Socratic learning passes this newfound information to the generative model, which adjusts the accuracy of labeling function (3) (since that was causing false relationships to be marked true) so that it has a low accuracy when the article it is analyzing is from “The Onion” and a high accuracy when it is not. Including this feature in the generative model helps the it become stronger and more expressive. It also gives the users a chance to write specialized labeling functions for similar troll articles.
In many cases, the more powerful discriminative model has underlying information about the data that the generative model would benefit from knowing. We automatically recognize and use this knowledge to correct generative model misspecification.
Just like in the case study, there might be the opposite case where a user is tempted to throw out or rewrite labeling functions with low accuracies. However, these labeling functions might work very well for a subset of the data that the user is unaware of, even though it performs poorly on average. Recognizing these latent classes in the data that labeling function performances are related to can be essential to improving the generative model.
With Socratic learning, we attempt to automatically recognize these latent classes via a cooperative dialog between the discriminative and generative models. This dialog consists of certain important features from the discriminative model. By comparing the predictions from the two models, we can detect which features best explain the difference in predictions and map to latent classes. The advantage of identifying these features is twofold: first, they can be incorporated into the generative model to make it more expressive. Second, these features can provide users with interpretable feedback about how they can manually write more effective labeling functions.
Since our process is iterative, it is able to recognize multiple features that the generative model would benefit from knowing.
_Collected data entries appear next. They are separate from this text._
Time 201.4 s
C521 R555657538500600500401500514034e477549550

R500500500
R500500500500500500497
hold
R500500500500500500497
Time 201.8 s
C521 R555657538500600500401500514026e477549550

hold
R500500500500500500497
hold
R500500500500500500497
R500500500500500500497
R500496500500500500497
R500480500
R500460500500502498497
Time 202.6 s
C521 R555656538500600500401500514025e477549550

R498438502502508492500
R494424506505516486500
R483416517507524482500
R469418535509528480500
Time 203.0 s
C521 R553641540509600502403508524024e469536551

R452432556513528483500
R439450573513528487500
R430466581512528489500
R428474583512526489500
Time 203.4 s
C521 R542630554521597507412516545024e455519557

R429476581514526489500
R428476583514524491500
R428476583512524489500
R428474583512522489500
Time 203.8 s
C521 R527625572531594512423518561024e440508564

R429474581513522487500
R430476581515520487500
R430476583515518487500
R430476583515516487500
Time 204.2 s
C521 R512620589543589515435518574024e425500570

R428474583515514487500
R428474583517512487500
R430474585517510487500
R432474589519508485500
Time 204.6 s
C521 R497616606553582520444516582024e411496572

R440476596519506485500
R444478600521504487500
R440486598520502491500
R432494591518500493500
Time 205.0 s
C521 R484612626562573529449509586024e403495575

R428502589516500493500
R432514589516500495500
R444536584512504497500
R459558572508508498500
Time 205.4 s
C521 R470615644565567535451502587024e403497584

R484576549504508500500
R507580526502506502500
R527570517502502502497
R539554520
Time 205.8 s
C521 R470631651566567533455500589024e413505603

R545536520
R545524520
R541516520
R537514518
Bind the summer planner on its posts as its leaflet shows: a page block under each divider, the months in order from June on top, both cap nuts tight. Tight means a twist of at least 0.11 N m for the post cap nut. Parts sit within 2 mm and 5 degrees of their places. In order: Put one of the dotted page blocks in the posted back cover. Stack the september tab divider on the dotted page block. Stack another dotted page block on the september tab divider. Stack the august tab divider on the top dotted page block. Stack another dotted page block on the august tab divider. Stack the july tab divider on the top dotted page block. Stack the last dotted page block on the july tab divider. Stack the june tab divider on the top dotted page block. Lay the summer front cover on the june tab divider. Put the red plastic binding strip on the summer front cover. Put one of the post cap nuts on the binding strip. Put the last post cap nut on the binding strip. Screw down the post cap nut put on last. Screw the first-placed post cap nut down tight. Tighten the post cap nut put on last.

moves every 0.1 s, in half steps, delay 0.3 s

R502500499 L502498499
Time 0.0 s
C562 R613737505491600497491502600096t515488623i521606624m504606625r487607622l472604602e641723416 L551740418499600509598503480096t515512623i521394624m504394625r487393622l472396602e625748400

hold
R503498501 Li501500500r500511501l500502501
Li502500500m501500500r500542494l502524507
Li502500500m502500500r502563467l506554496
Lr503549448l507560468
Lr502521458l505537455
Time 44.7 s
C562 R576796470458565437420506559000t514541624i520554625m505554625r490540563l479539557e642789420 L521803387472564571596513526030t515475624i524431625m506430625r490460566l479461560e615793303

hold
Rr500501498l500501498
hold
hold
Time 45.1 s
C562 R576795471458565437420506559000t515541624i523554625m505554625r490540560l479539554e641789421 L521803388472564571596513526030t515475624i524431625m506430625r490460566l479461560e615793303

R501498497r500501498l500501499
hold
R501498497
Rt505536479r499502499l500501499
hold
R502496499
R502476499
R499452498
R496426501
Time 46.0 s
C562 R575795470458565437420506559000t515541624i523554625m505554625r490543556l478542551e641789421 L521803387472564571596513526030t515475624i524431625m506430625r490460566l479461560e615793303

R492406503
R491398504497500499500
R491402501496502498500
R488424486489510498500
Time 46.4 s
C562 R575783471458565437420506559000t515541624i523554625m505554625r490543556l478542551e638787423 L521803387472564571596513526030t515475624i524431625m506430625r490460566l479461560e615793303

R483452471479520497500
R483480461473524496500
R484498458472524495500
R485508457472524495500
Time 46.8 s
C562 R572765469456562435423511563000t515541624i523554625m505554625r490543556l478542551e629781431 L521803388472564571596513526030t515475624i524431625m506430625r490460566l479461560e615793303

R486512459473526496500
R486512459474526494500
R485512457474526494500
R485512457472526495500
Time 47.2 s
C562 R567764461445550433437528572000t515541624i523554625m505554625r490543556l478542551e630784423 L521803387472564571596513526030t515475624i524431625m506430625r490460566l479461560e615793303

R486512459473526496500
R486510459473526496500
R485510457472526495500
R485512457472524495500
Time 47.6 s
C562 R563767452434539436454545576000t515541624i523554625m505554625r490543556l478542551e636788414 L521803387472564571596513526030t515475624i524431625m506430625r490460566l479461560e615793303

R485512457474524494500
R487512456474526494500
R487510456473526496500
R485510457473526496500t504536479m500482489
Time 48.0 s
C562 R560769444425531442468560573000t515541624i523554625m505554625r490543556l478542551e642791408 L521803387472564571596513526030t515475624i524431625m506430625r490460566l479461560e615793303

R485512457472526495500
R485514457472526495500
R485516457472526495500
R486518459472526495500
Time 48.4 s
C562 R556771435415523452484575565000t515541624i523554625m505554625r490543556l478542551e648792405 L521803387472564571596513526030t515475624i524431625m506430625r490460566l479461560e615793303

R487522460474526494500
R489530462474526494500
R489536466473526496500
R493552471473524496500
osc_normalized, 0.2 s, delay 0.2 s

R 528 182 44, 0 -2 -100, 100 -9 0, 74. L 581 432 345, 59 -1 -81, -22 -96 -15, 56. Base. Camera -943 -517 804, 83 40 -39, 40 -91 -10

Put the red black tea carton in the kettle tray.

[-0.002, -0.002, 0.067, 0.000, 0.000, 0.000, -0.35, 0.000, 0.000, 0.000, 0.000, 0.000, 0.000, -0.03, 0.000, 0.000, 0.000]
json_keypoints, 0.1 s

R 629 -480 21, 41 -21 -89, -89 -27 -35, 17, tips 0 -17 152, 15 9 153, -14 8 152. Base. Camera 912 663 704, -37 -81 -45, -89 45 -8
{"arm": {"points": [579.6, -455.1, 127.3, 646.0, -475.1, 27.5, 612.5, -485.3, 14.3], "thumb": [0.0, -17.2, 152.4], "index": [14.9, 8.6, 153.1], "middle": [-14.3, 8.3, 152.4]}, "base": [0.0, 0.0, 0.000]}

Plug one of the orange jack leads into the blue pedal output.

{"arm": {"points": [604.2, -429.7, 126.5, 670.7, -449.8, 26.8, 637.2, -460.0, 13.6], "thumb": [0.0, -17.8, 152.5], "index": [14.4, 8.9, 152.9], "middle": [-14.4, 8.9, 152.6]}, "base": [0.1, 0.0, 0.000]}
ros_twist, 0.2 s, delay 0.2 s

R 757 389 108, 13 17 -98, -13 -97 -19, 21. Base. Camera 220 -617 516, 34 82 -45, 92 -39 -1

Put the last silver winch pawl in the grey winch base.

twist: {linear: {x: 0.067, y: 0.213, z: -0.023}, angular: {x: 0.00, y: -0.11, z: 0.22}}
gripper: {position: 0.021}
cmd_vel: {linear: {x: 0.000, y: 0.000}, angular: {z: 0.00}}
Users are able to track how well the generative model does with the inclusion of these features and stop adding more features when the accuracy starts dropping on a held-out set. This ensures that the generative model does not overfit and adds a “human in the loop” aspect to the pipeline.
A few things we added recently are:
Support for multimodal data like images with captions
Using Socratic learning in cases where the discriminative model is based on deep learning.